DataFrame
Paimon supports creating table, inserting data, and querying through the Spark DataFrame API.
Create Table
You can specify table properties with option or set partition columns with partitionBy if needed.
val data: DataFrame = Seq((1, "x1", "p1"), (2, "x2", "p2")).toDF("a", "b", "pt")
data.write.format("paimon")
.option("primary-key", "a,pt")
.option("k1", "v1")
.partitionBy("pt")
.saveAsTable("test_tbl") // or .save("/path/to/default.db/test_tbl")
Insert
Insert Into
You can achieve INSERT INTO semantics by setting the mode to append.
val data: DataFrame = ...
data.write.format("paimon")
.mode("append")
.insertInto("test_tbl") // or .saveAsTable("test_tbl") or .save("/path/to/default.db/test_tbl")
Note: insertInto ignores the column names and just uses position-based write,
if you need to write by column name, use saveAsTable or save instead.
Insert Overwrite
You can achieve INSERT OVERWRITE semantics by setting the mode to overwrite.
It supports dynamic partition overwritten for partitioned table.

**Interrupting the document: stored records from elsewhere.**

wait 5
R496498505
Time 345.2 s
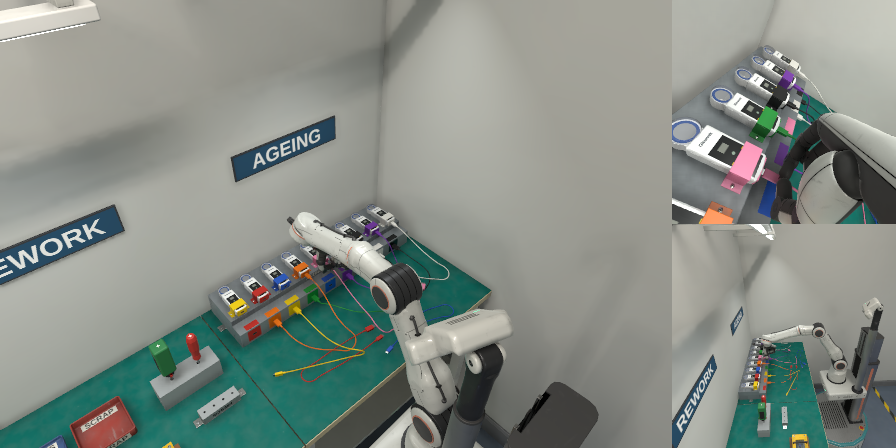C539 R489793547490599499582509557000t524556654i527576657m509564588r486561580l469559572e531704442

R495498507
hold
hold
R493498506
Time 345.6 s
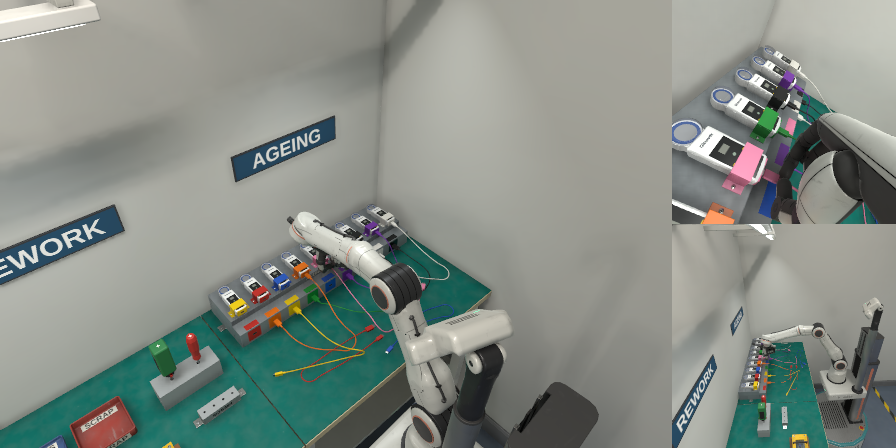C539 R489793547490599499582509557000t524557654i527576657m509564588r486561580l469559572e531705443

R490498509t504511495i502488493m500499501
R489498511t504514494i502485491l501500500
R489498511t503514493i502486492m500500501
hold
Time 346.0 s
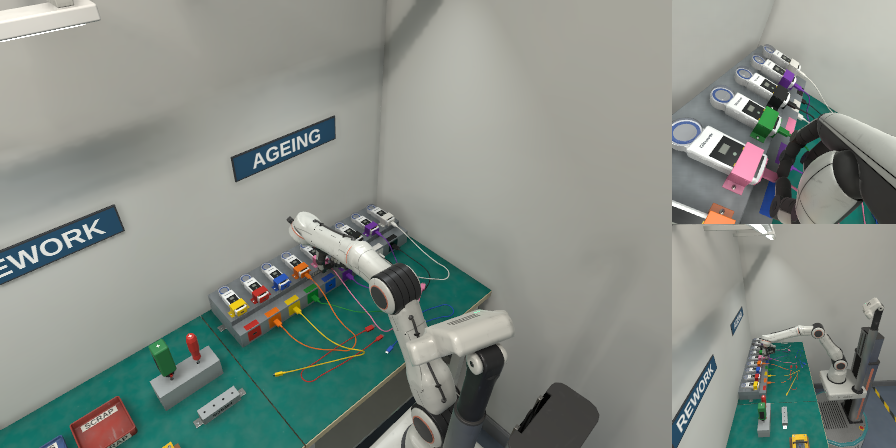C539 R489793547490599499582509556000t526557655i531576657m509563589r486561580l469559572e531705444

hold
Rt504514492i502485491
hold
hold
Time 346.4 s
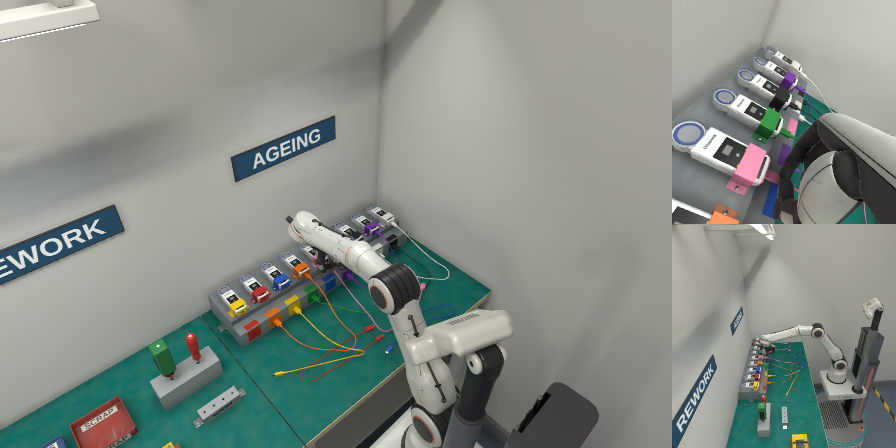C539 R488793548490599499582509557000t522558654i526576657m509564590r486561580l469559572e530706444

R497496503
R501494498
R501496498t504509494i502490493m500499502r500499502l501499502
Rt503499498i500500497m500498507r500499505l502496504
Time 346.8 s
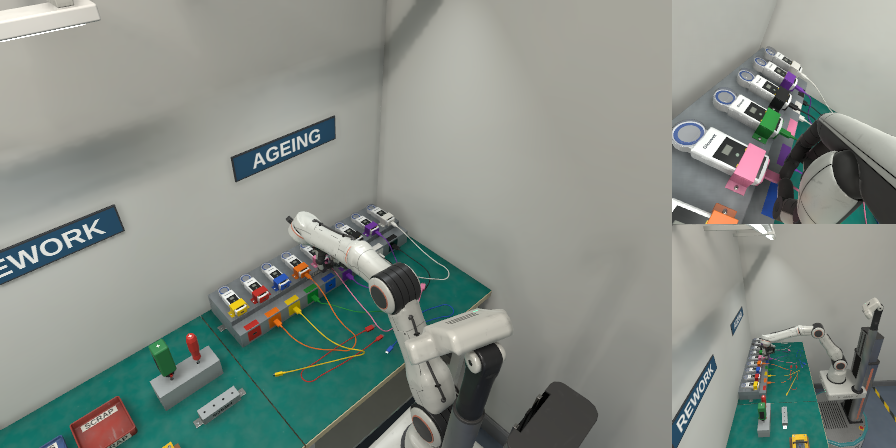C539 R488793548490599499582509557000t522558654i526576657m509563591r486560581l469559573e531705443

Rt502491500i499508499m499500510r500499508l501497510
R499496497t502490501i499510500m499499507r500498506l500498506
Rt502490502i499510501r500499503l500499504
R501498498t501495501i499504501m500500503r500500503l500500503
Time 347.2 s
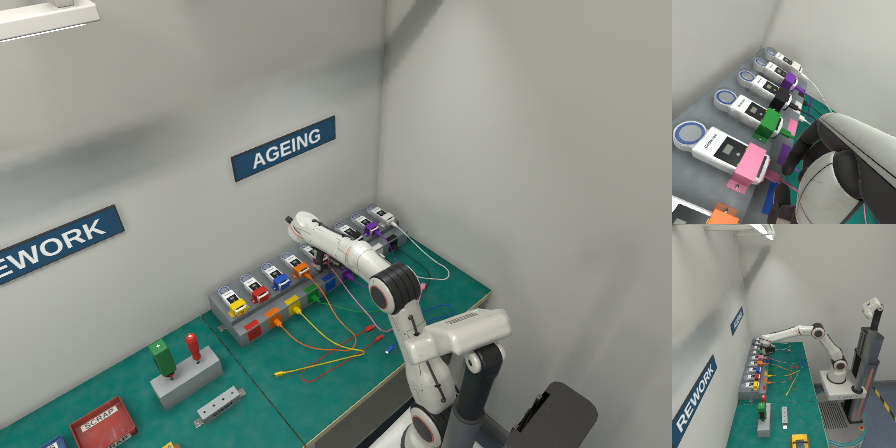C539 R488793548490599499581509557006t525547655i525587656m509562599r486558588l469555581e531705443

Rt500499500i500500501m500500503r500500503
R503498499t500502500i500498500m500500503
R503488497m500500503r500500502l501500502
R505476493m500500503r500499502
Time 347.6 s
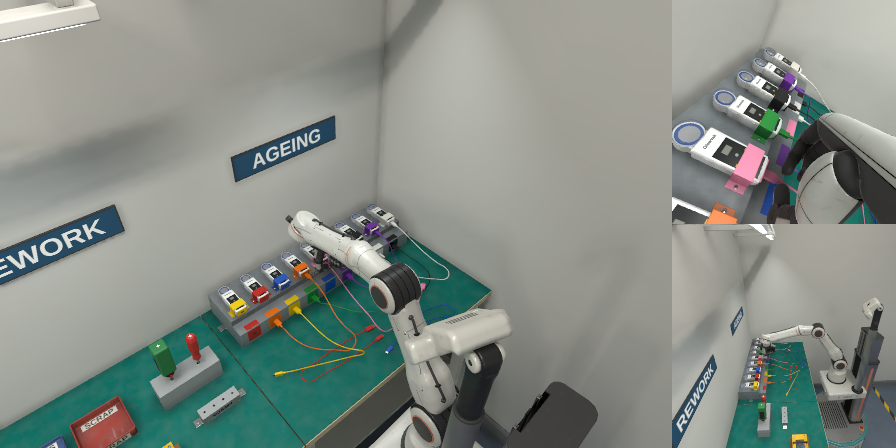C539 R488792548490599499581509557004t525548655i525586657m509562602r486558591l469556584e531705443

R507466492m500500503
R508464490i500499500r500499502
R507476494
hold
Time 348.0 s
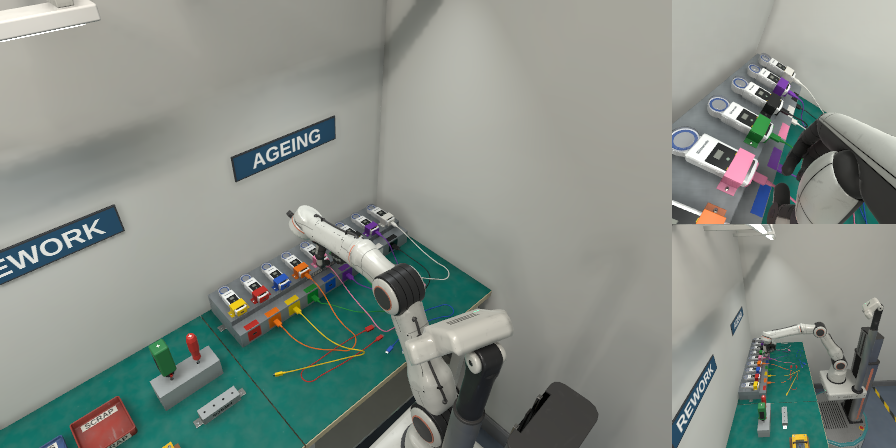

To enable dynamic overwritten you need to set the Spark session configuration spark.sql.sources.partitionOverwriteMode to dynamic.
val data: DataFrame = ...
data.write.format("paimon")
.mode("overwrite")
.insertInto("test_tbl") // or .saveAsTable("test_tbl")
{{< hint info >}}
Since Spark 3.4, saveAsTable with overwrite mode only overwrites data and preserves
the existing table definition (partitions, primary keys, and properties).
If you need to replace the table definition, use SQL CREATE OR REPLACE TABLE ... AS SELECT.
Before Spark 3.4, saveAsTable with overwrite mode drops and recreates the table, so the
table definition is reset to the DataFrame's schema and only the partitions and options
explicitly re-specified via partitionBy() / write options are kept.
{{< /hint >}}
Query
spark.read.format("paimon")
.table("t") // or .load("/path/to/default.db/test_tbl")
.show()
To specify the catalog or database, you can use
// recommend
spark.read.format("paimon")
.table("<catalogName>.<databaseName>.<tableName>")
// or
spark.read.format("paimon")
.option("catalog", "<catalogName>")
.option("database", "<databaseName>")
.option("table", "<tableName>")
.load("/path/to/default.db/test_tbl")
You can specify other read configs through option:
// time travel
spark.read.format("paimon")
.option("scan.snapshot-id", 1)
.table("t")